One of the leaders tried to encourage him. “C’mon. What if your sister was in the water and needed you to rescue her? What would you do?”.

“Let her drown!” was the oh-so-loving reply. :scream:

For what it’s worth, this WILL get better. Dweezil was much the same. In fact, our main rule regarding corporal punishment was that spankings ONLY happened when they did something life-threatening. Like his wandering away in a public spot. Note that by “spanking” I mean a scolding and one or at most two swats on the rear.

By the time he was 13 or so, and we had gotten the kids their first cell phones, we felt OK about letting him go into Washington DC on his own, as long as we had an idea of where he wanted to go (basically, the zoo, and/or Union Station).
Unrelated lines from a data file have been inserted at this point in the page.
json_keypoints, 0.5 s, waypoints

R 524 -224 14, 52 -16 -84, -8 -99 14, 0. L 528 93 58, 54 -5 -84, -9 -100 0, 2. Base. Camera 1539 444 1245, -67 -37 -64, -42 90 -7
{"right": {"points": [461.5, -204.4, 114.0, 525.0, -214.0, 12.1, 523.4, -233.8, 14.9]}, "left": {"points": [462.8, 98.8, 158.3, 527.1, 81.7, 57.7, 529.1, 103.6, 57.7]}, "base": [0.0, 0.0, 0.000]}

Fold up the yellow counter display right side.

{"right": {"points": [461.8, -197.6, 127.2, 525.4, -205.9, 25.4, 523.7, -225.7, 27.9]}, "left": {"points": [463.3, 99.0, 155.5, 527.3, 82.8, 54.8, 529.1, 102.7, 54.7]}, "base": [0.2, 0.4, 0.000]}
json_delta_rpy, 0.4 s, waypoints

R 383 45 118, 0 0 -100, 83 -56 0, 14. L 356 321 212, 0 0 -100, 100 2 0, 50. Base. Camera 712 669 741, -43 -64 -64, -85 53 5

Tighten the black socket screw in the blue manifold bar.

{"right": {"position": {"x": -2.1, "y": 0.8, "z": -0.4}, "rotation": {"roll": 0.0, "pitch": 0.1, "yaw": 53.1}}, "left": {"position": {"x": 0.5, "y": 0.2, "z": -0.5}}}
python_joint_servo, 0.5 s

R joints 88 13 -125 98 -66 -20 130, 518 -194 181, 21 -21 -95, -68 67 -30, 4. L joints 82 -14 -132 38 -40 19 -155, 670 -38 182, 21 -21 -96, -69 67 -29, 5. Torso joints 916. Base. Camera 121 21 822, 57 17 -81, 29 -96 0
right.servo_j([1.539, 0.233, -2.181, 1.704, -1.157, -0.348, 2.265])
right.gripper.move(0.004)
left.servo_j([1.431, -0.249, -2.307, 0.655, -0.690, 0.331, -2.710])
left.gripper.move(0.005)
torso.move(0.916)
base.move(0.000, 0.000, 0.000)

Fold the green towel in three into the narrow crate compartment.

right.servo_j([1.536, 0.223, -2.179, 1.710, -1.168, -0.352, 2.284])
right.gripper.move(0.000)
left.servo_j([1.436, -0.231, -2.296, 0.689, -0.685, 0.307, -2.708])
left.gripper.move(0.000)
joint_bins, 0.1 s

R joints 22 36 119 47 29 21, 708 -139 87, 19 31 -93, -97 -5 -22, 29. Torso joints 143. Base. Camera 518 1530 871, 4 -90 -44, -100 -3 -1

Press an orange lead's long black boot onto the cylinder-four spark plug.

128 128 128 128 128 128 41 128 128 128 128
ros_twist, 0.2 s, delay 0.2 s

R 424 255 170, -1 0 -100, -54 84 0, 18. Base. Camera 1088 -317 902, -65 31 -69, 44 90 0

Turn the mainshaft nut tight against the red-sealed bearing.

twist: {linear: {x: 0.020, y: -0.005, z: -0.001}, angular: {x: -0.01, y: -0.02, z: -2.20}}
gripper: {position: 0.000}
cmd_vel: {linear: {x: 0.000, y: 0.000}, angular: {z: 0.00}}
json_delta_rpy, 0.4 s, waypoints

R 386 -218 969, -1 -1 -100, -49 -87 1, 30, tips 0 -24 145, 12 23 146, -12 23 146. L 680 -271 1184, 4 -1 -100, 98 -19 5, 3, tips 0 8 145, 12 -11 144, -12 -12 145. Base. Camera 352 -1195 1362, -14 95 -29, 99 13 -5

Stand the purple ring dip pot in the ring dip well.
He asked US for rules / restrictions on such trips.

Another problem those with autism suffer, especially lower-functioning ones, is behavior that can result in law enforcement involvement, with potentially tragic outcomes. When Dweezil was 16ish, he went to the zoo on a day when the DC schools were in session. A policeman asked him why he wasn’t in school.

He calmly replied that our school district had a teacher workday (we live in the suburbs). But I can easily imagine him panicking when approached by a cop, and running, and being chased, and… still gives me the shakes, over a decade later.

Well, that is a bad school for the child.
Can they be taught/schooled elsewhere?
Good grief that upsets me.

So my son LOVES swimming, but he hates being splashed. He’s also spoiled, I don’t think he’s ever swum in an unheated pool yet. Whereas me, I grew up swimming in cold lakes!

Part of the reason I don’t want to take him somewhere else is because he has so much fun, and the people teaching him adore him. They are strong communicators. I recently gave them feedback on things to help him and I think they helped get him into that two-pack. Last session they put him in a one-pack, but only for a minute. You got to ease him into things, with lots of advance notice and very specific expectations, preferably with some kind of number attached. “In five minutes, we’re going to put on the one-pack. I just want you to wear it for one minute.” Then he’s pretty good.

That is horrifying. We’re lucky to have a good school district. But the more I learn the more it seems like it’s just the luck of the draw whether your special needs child is going to be supported or not.

You are right, all the way down to the building level. Some schools want to be inclusive and support the child. Others, in the same district only accept the child conforming and being the round peg in the round hole. If you’re different, not typical, you are ‘othered’ and devalued.

So true, and so sorry that this is the child’s situation.

Too many schools—and way too many adults—have a lot to answer for.